RE can get quite complicated and cryptic a lot of the times. But sometimes, if something is not working as expected, it could be because of quirky corner cases.

Escape sequences

Some RE engines match character literally if an escape sequence is not defined. Python raises an exception for such cases. Apart from sequences defined for RE (for example \d), these are allowed: \a \b \f \n \N \r \t \u \U \v \x \\ where \b means backspace only in character classes and \u \U are valid only in Unicode patterns.

>>> bool(re.search(r'\t', 'cat\tdog'))
True

>>> bool(re.search(r'\c', 'cat\tdog'))
re.error: bad escape \c at position 0

Only octal escapes are allowed inside raw strings in replacement section. If you are otherwise not using \ character, then using normal strings in replacement section is preferred as it will also allow \x and unicode escapes.

>>> re.sub(r',', r'\x7c', '1,2')
re.error: bad escape \x at position 0

>>> re.sub(r',', r'\174', '1,2')
'1|2'
>>> re.sub(r',', '\x7c', '1,2')
'1|2'

Line anchors with \n as last character

There is an additional start/end of line match after last newline character if line anchors are used as standalone pattern. End of line match after newline is straightforward to understand as $ matches both end of line and end of string.

# note the use of inline flag to enable . to match newlines
>>> print(re.sub(r'(?m)^', 'foo ', '1\n2\n'))
foo 1
foo 2
foo 

>>> print(re.sub(r'(?m)$', ' baz', '1\n2\n'))
1 baz
2 baz
 baz

Zero length matches

How much does * or *+ match? See also regular-expressions: Zero-Length Matches.

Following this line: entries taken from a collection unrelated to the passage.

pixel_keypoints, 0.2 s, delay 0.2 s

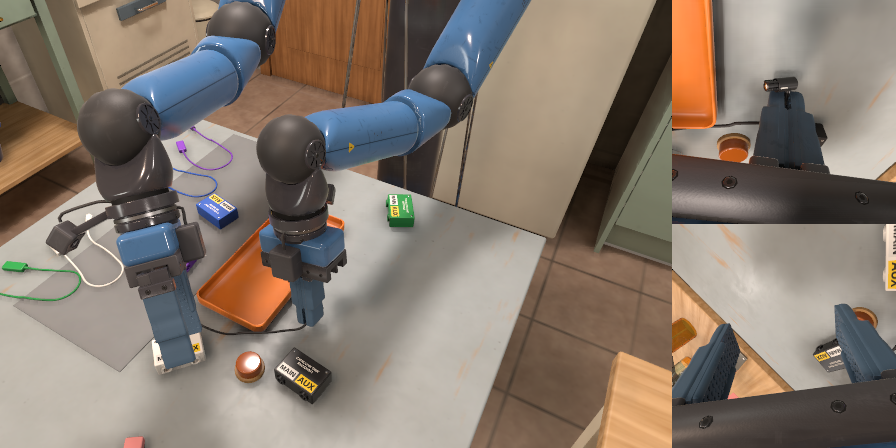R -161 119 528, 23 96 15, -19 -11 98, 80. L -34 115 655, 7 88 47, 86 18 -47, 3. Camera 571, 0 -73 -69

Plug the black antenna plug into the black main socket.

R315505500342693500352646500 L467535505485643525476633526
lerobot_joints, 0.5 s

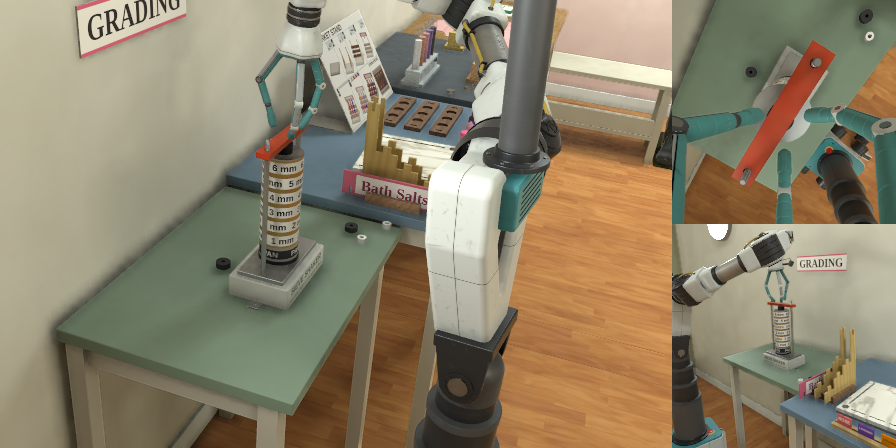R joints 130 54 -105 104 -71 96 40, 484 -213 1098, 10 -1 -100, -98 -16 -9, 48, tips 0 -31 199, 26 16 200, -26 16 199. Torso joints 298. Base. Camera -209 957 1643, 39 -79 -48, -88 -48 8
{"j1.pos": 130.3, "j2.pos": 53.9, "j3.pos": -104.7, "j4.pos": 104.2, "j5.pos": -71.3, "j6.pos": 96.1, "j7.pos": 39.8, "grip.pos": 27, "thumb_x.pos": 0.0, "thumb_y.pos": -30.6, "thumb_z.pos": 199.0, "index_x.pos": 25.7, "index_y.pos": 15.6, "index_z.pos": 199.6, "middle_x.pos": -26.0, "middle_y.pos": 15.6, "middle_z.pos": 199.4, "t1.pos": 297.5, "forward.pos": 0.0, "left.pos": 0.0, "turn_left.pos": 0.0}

# there is an extra empty string match at end of matches
>>> re.sub(r'[^,]*', r'{\g<0>}', ',cat,tiger')
'{},{cat}{},{tiger}{}'
>>> regex.sub(r'[^,]*+', r'{\g<0>}', ',cat,tiger')
'{},{cat}{},{tiger}{}'

# use lookarounds as a workaround
>>> re.sub(r'(?<![^,])[^,]*', r'{\g<0>}', ',cat,tiger')
'{},{cat},{tiger}'

Capture group with quantifiers

Referring to text matched by a capture group with a quantifier will give only the last match, not entire match. Use a non-capturing group inside a capture group to get the entire matched portion.

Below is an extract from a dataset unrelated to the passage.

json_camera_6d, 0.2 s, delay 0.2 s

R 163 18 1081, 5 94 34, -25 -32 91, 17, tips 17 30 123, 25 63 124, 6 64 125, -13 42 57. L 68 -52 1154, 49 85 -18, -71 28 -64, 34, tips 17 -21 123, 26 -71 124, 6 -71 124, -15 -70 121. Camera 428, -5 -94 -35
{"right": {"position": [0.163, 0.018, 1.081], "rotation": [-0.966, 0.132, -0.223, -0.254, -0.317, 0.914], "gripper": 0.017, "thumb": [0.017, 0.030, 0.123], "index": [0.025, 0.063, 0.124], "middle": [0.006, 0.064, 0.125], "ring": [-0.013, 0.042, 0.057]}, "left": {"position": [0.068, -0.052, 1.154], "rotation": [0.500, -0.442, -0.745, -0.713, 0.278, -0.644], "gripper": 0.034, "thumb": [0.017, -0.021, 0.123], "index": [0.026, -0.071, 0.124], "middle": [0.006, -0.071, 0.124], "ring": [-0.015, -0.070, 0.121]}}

>>> re.sub(r'\A([^,]+,){3}([^,]+)', r'\1(\2)', '1,2,3,4,5,6,7')
'3,(4),5,6,7'
>>> re.sub(r'\A((?:[^,]+,){3})([^,]+)', r'\1(\2)', '1,2,3,4,5,6,7')
'1,2,3,(4),5,6,7'

# as mentioned earlier, findall can be useful for debugging purposes
>>> re.findall(r'([^,]+,){3}', '1,2,3,4,5,6,7')
['3,', '6,']
>>> re.findall(r'(?:[^,]+,){3}', '1,2,3,4,5,6,7')
['1,2,3,', '4,5,6,']

Converting re to regex module

When using flags options with regex module, the constants should also be used from regex module. A typical workflow shown below:

# Using re module, unsure if a feature is available
>>> re.findall(r'[[:word:]]+', 'fox:αλεπού,eagle:αετός', flags=re.A)
<stdin>:1: FutureWarning: Possible nested set at position 1
[]

# Convert re to regex: oops, output is still wrong
>>> regex.findall(r'[[:word:]]+', 'fox:αλεπού,eagle:αετός', flags=re.A)
['fox', 'αλεπού', 'eagle', 'αετός']

# Finally correct solution, the constant had to be changed as well
>>> regex.findall(r'[[:word:]]+', 'fox:αλεπού,eagle:αετός', flags=regex.A)
['fox', 'eagle']

# or, use inline flags to avoid these shenanigans
>>> regex.findall(r'(?a)[[:word:]]+', 'fox:αλεπού,eagle:αετός')
['fox', 'eagle']

Optional arguments syntax

Speaking of flags, try to always use it as keyword argument. Using it as positional argument leads to a common mistake between re.findall and re.sub due to difference in placement. Their syntax, as per the docs, is shown below:

re.findall(pattern, string, flags=0)

re.sub(pattern, repl, string, count=0, flags=0)

Here's an example:

>>> +re.I
2

# works because flags is the only optional argument for findall
>>> re.findall(r'key', 'KEY portkey oKey Keyed', re.I)
['KEY', 'key', 'Key', 'Key']

# no error, because re.I has a value of 2
# this is same as count=2
>>> re.sub(r'key', 'X', 'KEY portkey oKey Keyed', re.I)
'KEY portX oKey Keyed'

# correct use of keyword argument
>>> re.sub(r'key', 'X', 'KEY portkey oKey Keyed', flags=re.I)
'X portX oX Xed'

Summary

Hope you have found Python regular expressions an interesting topic to learn. Sooner or later, you'll need to use them if you are doing plenty of text processing tasks. At the same time, knowing when to use normal string methods and knowing when to reach for other text parsing modules like json is important. Happy coding!